At 04:08 PM 12/10/01 +0000, Tony McDonald wrote:
On 10/12/01 2:54 pm, "Phillip J. Eby" <pje@telecommunity.com> wrote:
I'm not sure if this is taken into consideration in your work so far/future plans... but just in case you were unaware, it is not necessary for you to persistently store objects in the ZODB that you intend to index in a ZCatalog. All that is required is that the object to be cataloged is accessible via a URL path. ZSQL methods can be set up to be URL-traversable, and to wrap a class around the returned row. To load the items into the catalog, you can use a PythonScript or similar to loop over a multi-row query, passing the objects directly to the catalog along with a path that matches the one they'll be retrievable from. This approach would eliminate the need for BTreeFolder altogether, although of course it requires access to the RDBMS for retrievals. This should reduce the number of writes and allow for bigger subtransactions in a given quantity of memory.
Gad! - are you saying you don't need to store a 1Mb .doc file into the ZODB, but can still index the thing, store the index information in the Zcatalog (presumably a lot smaller than 1Mb) and have the actual file accessible from a file system URL? If so, that's really neat!

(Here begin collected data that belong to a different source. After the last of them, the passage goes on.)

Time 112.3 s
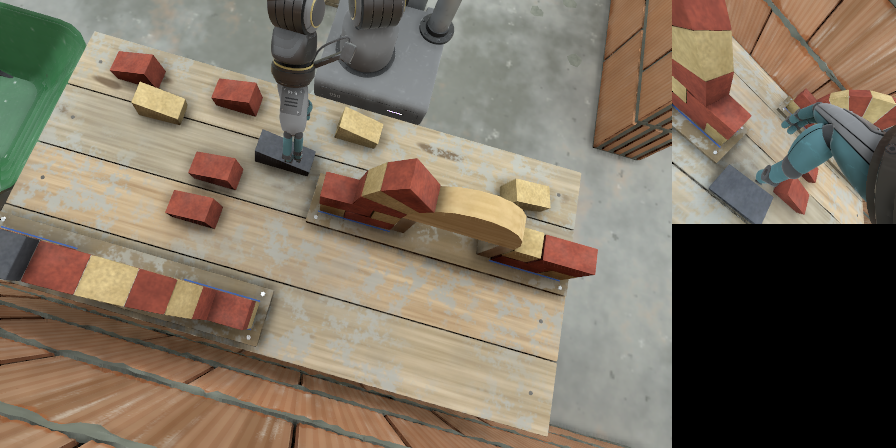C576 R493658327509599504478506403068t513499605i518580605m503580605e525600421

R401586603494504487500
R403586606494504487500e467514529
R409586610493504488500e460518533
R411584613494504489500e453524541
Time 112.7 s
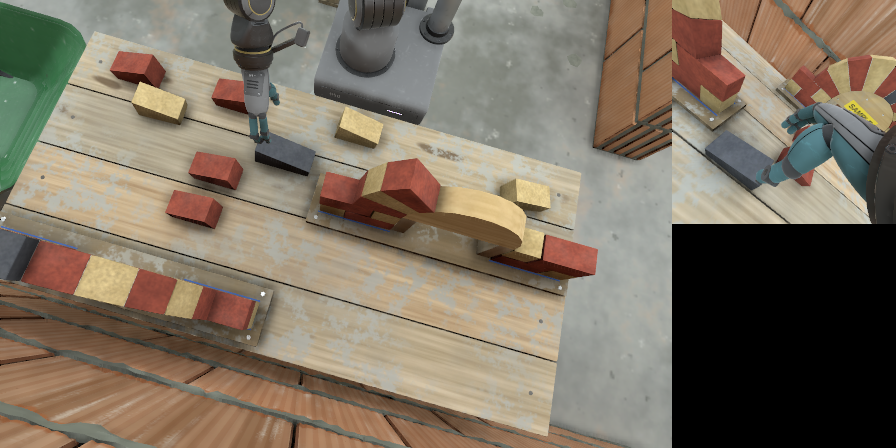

Yep. By "URL path", though, I meant a *Zope* path. However it would be straightforward to create a Zope object that represents a filesystem path and does traversal/retrieval, assuming that one of the 'FS'-products out there doesn't already do this for you. Chris Withers has pointed out that technically you don't even need the path string to be valid, it just has to be unique. However, the standard tools and the method for getting the "real object" referred to by the catalog record do expect it to be a valid path IIRC. I personally find it most convenient, therefore, to use a real Zope path.